How cloud and edge computing are revolutionizing the Smart Industry

As the industrial automation sector continues to evolve thanks to the application of 5G in smart factories, the needs and requirements that need to be supported in the upcoming years must be considered.

This will unlock future use cases in the industrial domain: for example, stringent latency targets will need to be supported to realise demanding motion control use cases.

Service-level specifications (SLSs) and the corresponding management mechanisms are necessary to align the offerings of 5G communication service providers with the requirements of connected industry use cases. SLSs serve the purpose of measuring the dependability of communication systems, for example: minimum network availability, maximum end-to-end latency, minimum communication service availability, etc.
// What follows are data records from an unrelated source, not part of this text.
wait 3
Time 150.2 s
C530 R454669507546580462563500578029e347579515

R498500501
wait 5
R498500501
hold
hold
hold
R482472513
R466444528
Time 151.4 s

5G offers a set of relevant features related to SLS assurances, for example:

  • The flexiblity of cloud-native architectures can be exploited to build a more robust 5G core.
  • Netwok slicing provides a variety of deployment options, yielding more dynamic and flexible architectures.
  • Redundancy mechanisms can improve system availability, performance, and/or reliability.
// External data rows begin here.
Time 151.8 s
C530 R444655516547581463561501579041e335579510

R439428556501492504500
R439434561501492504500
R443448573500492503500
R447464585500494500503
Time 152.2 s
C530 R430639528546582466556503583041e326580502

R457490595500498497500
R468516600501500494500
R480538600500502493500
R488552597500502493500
In addition, some mechanisms can be exploited to achieve assurance:

  • Quality of service monitoring, be it in the end-to-end system or individual domains
  • Network diagnostics to help find, analyze, and identify problems within a network
  • SLS prediction mechanisms along with required actions for assurance
  • Closed-loop SLS assurance, leveraging the use of machine learning algorithms

However, since there is a large variety of industrial use cases, and in order to support the achievement of the necessary SLSs, technology providers should be able to offer tailored and optimised solutions for different use case scenarios. So how can this flexibility be achieved?

How will cloudification and edg computing enable new industrial use cases?
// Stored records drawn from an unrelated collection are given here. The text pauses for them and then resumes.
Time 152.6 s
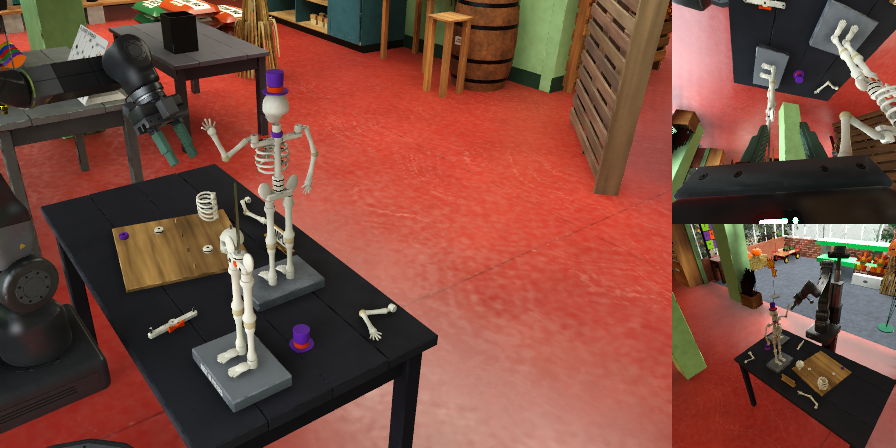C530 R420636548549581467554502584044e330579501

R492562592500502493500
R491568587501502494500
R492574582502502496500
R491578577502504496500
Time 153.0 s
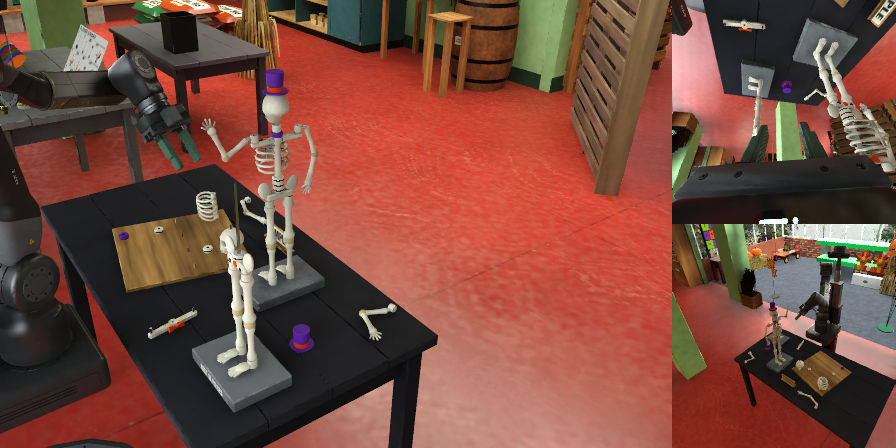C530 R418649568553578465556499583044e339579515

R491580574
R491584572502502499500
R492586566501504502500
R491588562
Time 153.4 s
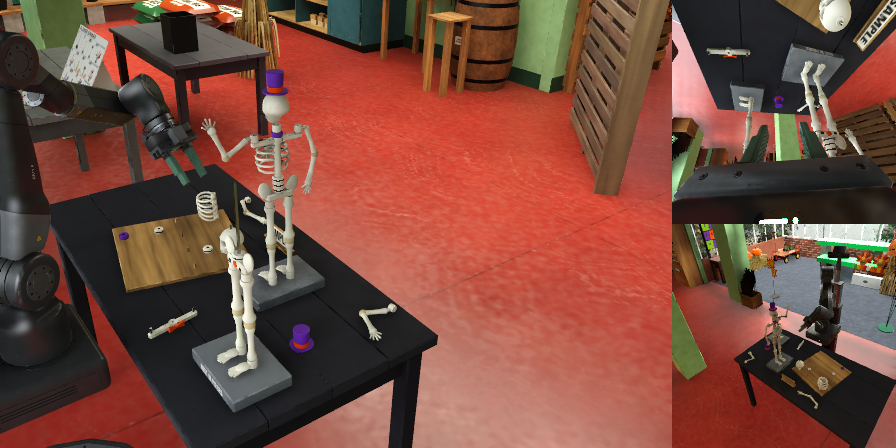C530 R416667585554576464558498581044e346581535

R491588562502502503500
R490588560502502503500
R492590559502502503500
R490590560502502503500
In order to support the further development of industrial communications and, consequentially, of the future requirements of the industrial automation sector, some key aspects need to be addressed. For example, the ability to offer tailored and optimized solutions for different scenarios should be enabled by open interfaces and scalable architectures, leveraging the virtualization of the network infrastructure to facilitate highly modular solutions.

In this regard, network cloudification is an growing trend among communication service providers. One building block of telco clouds is the combination of network functions virtualization and software defined networks, which provide programmable connectivity, yielding a much needed flexibility that can be tailored to different scenarios. In cloud-native infrastructures, telcos are able to leverage the cloud to provide connectivity and cloud services such as infrastructure as a service or platform as a service.

Use cases in the smart industry domain will benefit from the flexibility and modularity of cloud native networks. Moreover, use cases using demanding control loops with stringent latency requirements will also benefit from the use of edge computing, which refers to the extension of the cloud to the industrial floor. By bringing data processing and analysis closer to the source where such data is generated, edge computing can provide ultra-low latency and high bandwidth. Not only that, edge computing also offers task offloading capabilities and task scheduling capabilities. Together with real-time access to radio network information, edge computing paves the way for the development of novel industrial use cases with stringent requirements.

How will Zero-SWARM contribute to this?

Zero-SWARM will adopt the cloud and edge computing paradigm in the IT domain at various levels:

  • For the orchestration of virtual network functions running in an IT-edge server.
  • For the deployment of the 5G core functions within the industrial facilities.
  • For the implementation of zero touch management capabilities that guarantee the fulfilment of critical performance parameters.
  • Though the addition of virtual infrastructure management capabilities to customer premise equipment that can be deployed next to the production lines for low latency.